We were in the building as oceanic white tips were accepted on to Appendix 2 and then in the actual room as the hammerheads got a resounding yes too. Great to be a part of this. Unfortunately we had to head off for our night bus as the porbeagles were voted on to the list also, but we were again happy to hear their success.Of course we would rather that no shark fins are traded and that all finning is banned, that is our hope for one day. But there is evidence that these selected species are declining at a faster rate that others so to get on to Appendix 2, this is a massive step in their conservation and protection for their future survival.
It took until Thursday for all these votes to become official and now countries have 18 months to work out how to monitor and enforce these new laws. Having protection now for only 8 species of shark is so very very small when we consider there are around 500 shark species. We must now continue to fight for more protection for more sharks. The campaign is endless and for the next CITES meeting in 2 years time, lets hope we are getting even more shark and ray protection. The next afternoon in Khao Lak we were once again thrilled to hear the manta ray success. This is the first time ANY species in CITES has made it to Appendix 2 on the first attempt. For all these successes it shows how sharks and rays and being talked about worldwide and how the public will not sit and watch any of these beautiful, amazing species slide in to extinction.
So with Khao lak as our next location it was time to visit dive shops and then present to an audience at Walkers Inn. A 50 strong crowd watched our presentation and we had some great discussions after.
Straight to our final school of the Thailand tour the next morning – the British International School in Phuket. Paul Wheatley had arranged for us to speak to years 7 – 10, over 100 children who provided a very warm welcome and brilliant response. Once more we could have answered questions all afternoon, such was the enthusiasm and desire for more information. Later that day Paul phoned us and gave us the great feedback from the parents, teachers and children.
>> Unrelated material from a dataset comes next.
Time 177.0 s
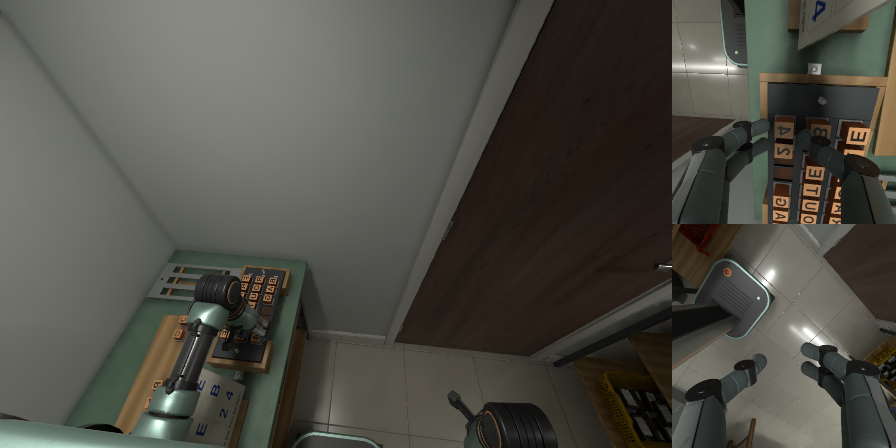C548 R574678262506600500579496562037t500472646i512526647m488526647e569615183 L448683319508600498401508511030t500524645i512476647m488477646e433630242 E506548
We look forward to visiting again in the next few weeks and hope to arrange a presentation for the parents and community in the coming month.We announced the ‘Get Sharks off the Hook’ campaign being run by SeeandSea and are really happy to be a supporter, as well as, now, leader of this. We will be working with people on Koh Lanta to get this project under way there soon and then Krabi and Phuket will be the goal later down the line. We are proud to be helping and working with the crew at SeeandSea – watch this space for more information.
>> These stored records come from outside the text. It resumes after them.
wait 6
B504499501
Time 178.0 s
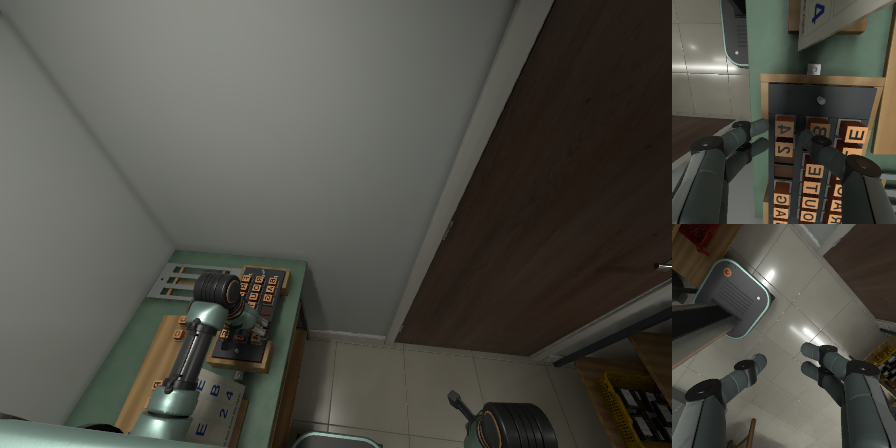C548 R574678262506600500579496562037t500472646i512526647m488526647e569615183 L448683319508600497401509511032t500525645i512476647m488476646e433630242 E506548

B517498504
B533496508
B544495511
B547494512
Finally, Koh Lanta was our destination and last weekend we had a small audience at The Southern Lanta Resort in Klong Dao. Divers, professionals and holiday makers enjoyed our presentation and we are now working closely with Hidden Depths Diving for more Shark Guardian Projects.
With the Thailand tour of presentations over we visited Phuket to make contacts and find out about other conservation efforts in the area. That rounded off almost 3 weeks of Shark Guardian on the road in Thailand, 10 International Schools, 2 diving locations and nearly 3,000 children and adults seeing our presentation!It was great to return to an island both of us at Shark Guardian have a special place for, and we look forward to returning very soon.
Then finally as March draws to an end, time to head to Kota Kinabulu, a new location for both of us and a presentation at the Kinabalu International school at the start of the week. Alun Rendle who arranged for us to present to all the secondary students loved our newly adapted presentation! The children were really receptive and we hope to inspire some conservation efforts, including a widespread acceptance of the no shark fin pledge.